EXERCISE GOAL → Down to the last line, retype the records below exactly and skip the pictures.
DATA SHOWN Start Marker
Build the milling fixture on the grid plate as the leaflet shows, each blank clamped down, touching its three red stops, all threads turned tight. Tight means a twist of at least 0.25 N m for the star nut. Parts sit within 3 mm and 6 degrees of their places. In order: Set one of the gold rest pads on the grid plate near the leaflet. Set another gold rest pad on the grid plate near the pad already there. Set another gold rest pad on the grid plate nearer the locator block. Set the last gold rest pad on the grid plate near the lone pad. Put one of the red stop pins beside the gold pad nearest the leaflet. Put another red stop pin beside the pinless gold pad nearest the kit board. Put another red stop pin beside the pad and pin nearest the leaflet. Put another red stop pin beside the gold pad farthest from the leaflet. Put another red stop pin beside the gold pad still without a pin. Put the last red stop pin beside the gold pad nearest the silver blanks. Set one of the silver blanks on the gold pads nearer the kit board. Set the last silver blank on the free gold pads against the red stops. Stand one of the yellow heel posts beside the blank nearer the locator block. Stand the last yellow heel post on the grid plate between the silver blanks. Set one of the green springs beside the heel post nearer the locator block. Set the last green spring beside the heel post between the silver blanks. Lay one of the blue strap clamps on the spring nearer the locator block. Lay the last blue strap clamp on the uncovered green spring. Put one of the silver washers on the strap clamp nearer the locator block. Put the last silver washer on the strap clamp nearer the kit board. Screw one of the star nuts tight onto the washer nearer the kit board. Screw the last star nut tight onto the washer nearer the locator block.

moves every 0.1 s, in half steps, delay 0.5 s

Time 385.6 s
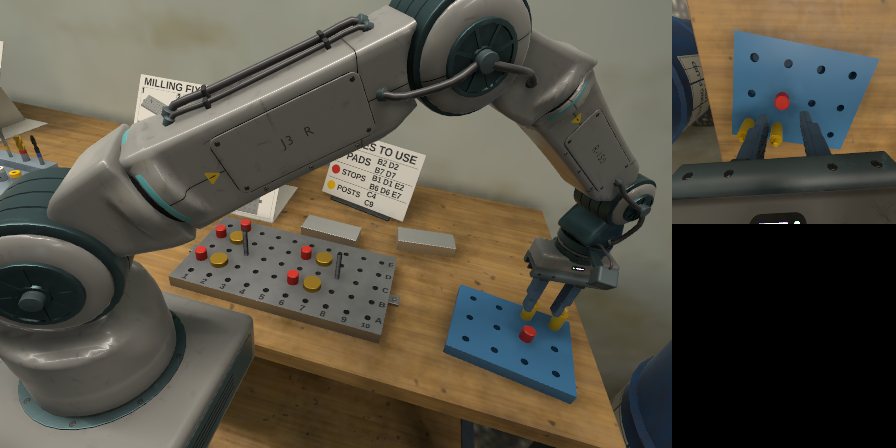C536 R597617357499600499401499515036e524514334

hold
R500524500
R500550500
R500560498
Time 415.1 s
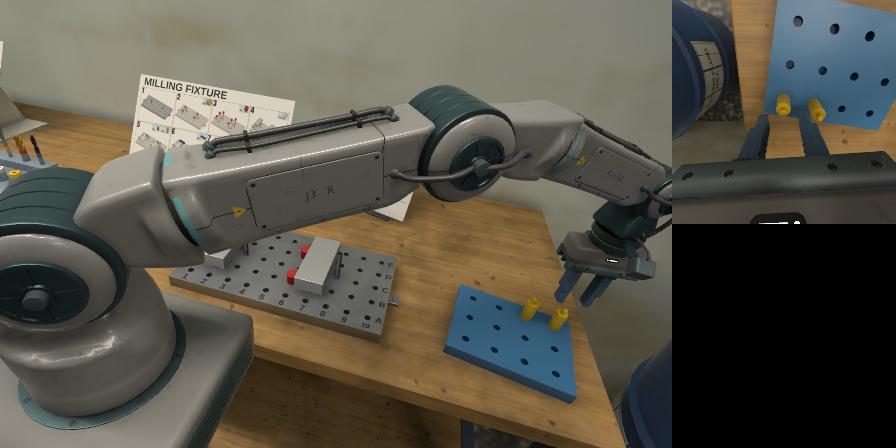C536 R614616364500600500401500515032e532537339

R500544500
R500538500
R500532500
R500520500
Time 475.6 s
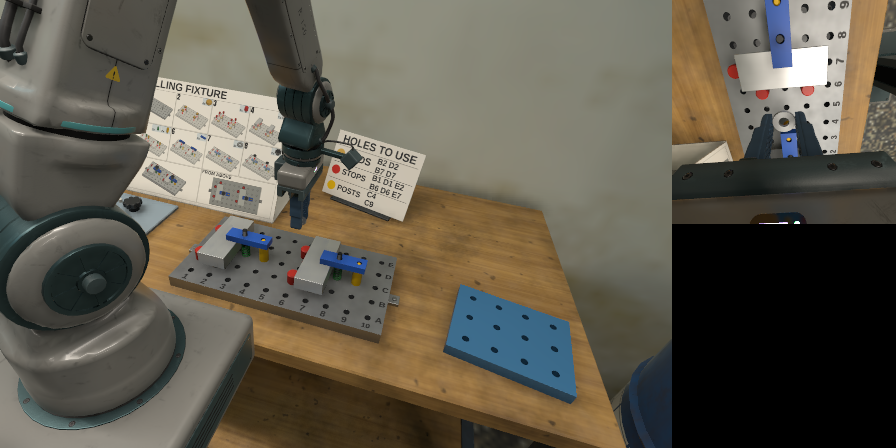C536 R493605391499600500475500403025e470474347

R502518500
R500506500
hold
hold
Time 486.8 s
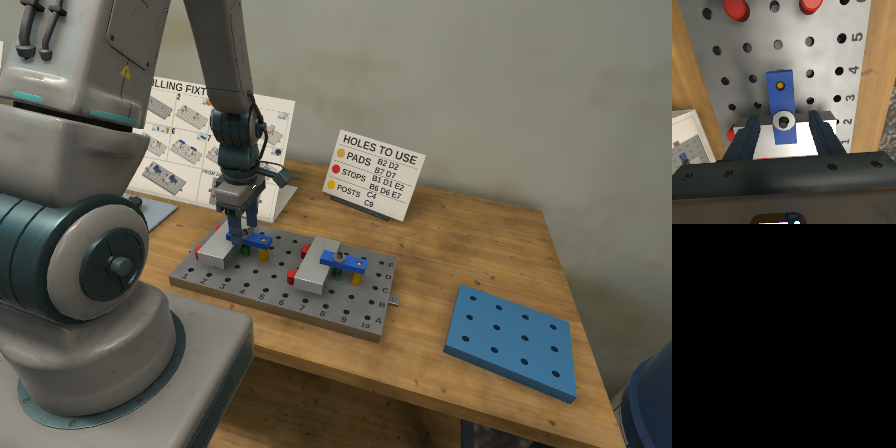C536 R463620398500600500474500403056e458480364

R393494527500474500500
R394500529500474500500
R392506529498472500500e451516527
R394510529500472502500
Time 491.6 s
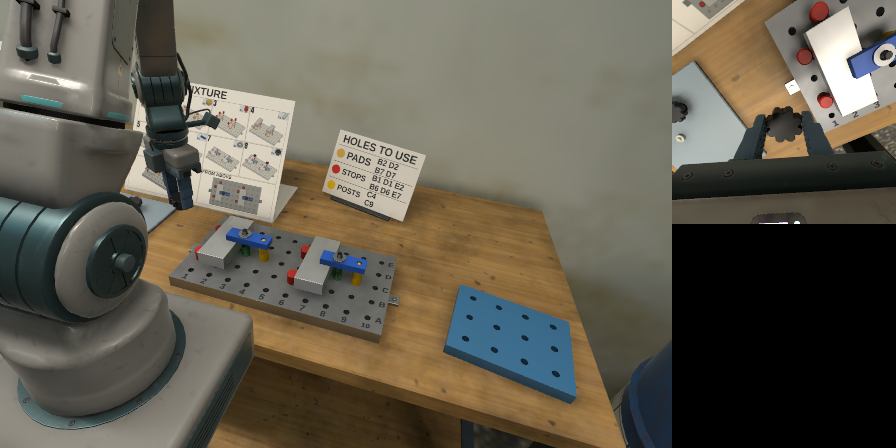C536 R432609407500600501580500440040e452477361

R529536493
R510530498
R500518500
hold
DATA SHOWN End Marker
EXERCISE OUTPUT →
Build the milling fixture on the grid plate as the leaflet shows, each blank clamped down, touching its three red stops, all threads turned tight. Tight means a twist of at least 0.25 N m for the star nut. Parts sit within 3 mm and 6 degrees of their places. In order: Set one of the gold rest pads on the grid plate near the leaflet. Set another gold rest pad on the grid plate near the pad already there. Set another gold rest pad on the grid plate nearer the locator block. Set the last gold rest pad on the grid plate near the lone pad. Put one of the red stop pins beside the gold pad nearest the leaflet. Put another red stop pin beside the pinless gold pad nearest the kit board. Put another red stop pin beside the pad and pin nearest the leaflet. Put another red stop pin beside the gold pad farthest from the leaflet. Put another red stop pin beside the gold pad still without a pin. Put the last red stop pin beside the gold pad nearest the silver blanks. Set one of the silver blanks on the gold pads nearer the kit board. Set the last silver blank on the free gold pads against the red stops. Stand one of the yellow heel posts beside the blank nearer the locator block. Stand the last yellow heel post on the grid plate between the silver blanks. Set one of the green springs beside the heel post nearer the locator block. Set the last green spring beside the heel post between the silver blanks. Lay one of the blue strap clamps on the spring nearer the locator block. Lay the last blue strap clamp on the uncovered green spring. Put one of the silver washers on the strap clamp nearer the locator block. Put the last silver washer on the strap clamp nearer the kit board. Screw one of the star nuts tight onto the washer nearer the kit board. Screw the last star nut tight onto the washer nearer the locator block.

moves every 0.1 s, in half steps, delay 0.5 s

Time 385.6 s
C536 R597617357499600499401499515036e524514334

hold
R500524500
R500550500
R500560498
Time 415.1 s
C536 R614616364500600500401500515032e532537339

R500544500
R500538500
R500532500
R500520500
Time 475.6 s
C536 R493605391499600500475500403025e470474347

R502518500
R500506500
hold
hold
Time 486.8 s
C536 R463620398500600500474500403056e458480364

R393494527500474500500
R394500529500474500500
R392506529498472500500e451516527
R394510529500472502500
Time 491.6 s
C536 R432609407500600501580500440040e452477361

R529536493
R510530498
R500518500
hold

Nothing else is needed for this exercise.